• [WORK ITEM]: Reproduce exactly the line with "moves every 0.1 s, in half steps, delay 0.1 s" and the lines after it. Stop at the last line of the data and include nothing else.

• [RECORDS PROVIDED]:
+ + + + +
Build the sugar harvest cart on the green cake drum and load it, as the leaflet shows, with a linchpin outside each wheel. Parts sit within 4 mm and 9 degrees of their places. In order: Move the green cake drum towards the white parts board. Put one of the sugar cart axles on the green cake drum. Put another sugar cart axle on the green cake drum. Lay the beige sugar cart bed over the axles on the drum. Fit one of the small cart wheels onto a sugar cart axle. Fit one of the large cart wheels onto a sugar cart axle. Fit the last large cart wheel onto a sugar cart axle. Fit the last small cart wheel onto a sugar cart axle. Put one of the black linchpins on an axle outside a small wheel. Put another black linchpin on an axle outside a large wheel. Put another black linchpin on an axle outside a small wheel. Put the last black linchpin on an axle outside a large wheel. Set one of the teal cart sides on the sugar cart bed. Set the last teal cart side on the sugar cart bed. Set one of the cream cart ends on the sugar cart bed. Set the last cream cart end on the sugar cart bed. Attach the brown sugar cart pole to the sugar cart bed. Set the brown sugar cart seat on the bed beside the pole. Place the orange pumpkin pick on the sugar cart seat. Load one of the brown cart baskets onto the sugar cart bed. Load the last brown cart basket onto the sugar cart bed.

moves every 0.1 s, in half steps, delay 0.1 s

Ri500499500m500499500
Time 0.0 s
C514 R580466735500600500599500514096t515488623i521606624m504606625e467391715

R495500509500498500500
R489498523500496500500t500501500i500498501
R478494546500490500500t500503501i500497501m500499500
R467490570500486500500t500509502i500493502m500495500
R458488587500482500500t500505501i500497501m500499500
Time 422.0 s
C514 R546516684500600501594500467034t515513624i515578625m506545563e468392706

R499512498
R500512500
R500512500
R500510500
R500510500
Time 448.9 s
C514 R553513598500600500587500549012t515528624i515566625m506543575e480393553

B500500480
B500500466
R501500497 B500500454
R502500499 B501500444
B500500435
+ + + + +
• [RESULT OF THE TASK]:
moves every 0.1 s, in half steps, delay 0.1 s

Ri500499500m500499500
Time 0.0 s
C514 R580466735500600500599500514096t515488623i521606624m504606625e467391715

R495500509500498500500
R489498523500496500500t500501500i500498501
R478494546500490500500t500503501i500497501m500499500
R467490570500486500500t500509502i500493502m500495500
R458488587500482500500t500505501i500497501m500499500
Time 422.0 s
C514 R546516684500600501594500467034t515513624i515578625m506545563e468392706

R499512498
R500512500
R500512500
R500510500
R500510500
Time 448.9 s
C514 R553513598500600500587500549012t515528624i515566625m506543575e480393553

B500500480
B500500466
R501500497 B500500454
R502500499 B501500444
B500500435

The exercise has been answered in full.